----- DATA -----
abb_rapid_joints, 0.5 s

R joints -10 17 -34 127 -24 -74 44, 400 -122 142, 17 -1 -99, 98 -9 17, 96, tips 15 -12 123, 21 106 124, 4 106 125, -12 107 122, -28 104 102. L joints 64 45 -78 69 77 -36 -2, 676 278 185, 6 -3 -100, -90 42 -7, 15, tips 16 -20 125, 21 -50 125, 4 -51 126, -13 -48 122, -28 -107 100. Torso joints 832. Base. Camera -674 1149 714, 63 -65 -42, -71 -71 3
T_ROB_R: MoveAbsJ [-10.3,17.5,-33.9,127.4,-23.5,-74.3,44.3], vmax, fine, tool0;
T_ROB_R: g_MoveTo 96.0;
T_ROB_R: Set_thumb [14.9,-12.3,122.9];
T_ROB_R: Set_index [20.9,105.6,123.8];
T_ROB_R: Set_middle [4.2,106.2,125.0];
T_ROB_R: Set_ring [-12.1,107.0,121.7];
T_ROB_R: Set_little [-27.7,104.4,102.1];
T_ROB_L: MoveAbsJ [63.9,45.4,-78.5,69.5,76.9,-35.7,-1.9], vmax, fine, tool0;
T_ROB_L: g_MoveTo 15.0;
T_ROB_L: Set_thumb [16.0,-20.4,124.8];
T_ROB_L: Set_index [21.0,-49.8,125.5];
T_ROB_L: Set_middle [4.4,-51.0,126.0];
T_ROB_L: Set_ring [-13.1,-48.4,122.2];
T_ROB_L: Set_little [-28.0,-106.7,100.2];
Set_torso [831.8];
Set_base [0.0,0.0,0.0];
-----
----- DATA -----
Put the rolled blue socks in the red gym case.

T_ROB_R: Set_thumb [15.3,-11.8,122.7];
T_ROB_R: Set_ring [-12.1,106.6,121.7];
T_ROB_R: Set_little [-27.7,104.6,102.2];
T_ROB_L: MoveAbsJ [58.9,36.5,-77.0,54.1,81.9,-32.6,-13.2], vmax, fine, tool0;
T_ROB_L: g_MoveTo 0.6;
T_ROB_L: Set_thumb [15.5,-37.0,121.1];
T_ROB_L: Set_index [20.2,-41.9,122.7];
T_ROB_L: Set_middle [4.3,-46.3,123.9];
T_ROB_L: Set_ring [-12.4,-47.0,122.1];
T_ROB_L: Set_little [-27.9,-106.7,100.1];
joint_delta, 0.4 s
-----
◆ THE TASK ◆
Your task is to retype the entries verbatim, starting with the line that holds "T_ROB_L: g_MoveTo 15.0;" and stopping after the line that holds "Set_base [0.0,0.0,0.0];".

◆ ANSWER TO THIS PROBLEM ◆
T_ROB_L: g_MoveTo 15.0;
T_ROB_L: Set_thumb [16.0,-20.4,124.8];
T_ROB_L: Set_index [21.0,-49.8,125.5];
T_ROB_L: Set_middle [4.4,-51.0,126.0];
T_ROB_L: Set_ring [-13.1,-48.4,122.2];
T_ROB_L: Set_little [-28.0,-106.7,100.2];
Set_torso [831.8];
Set_base [0.0,0.0,0.0];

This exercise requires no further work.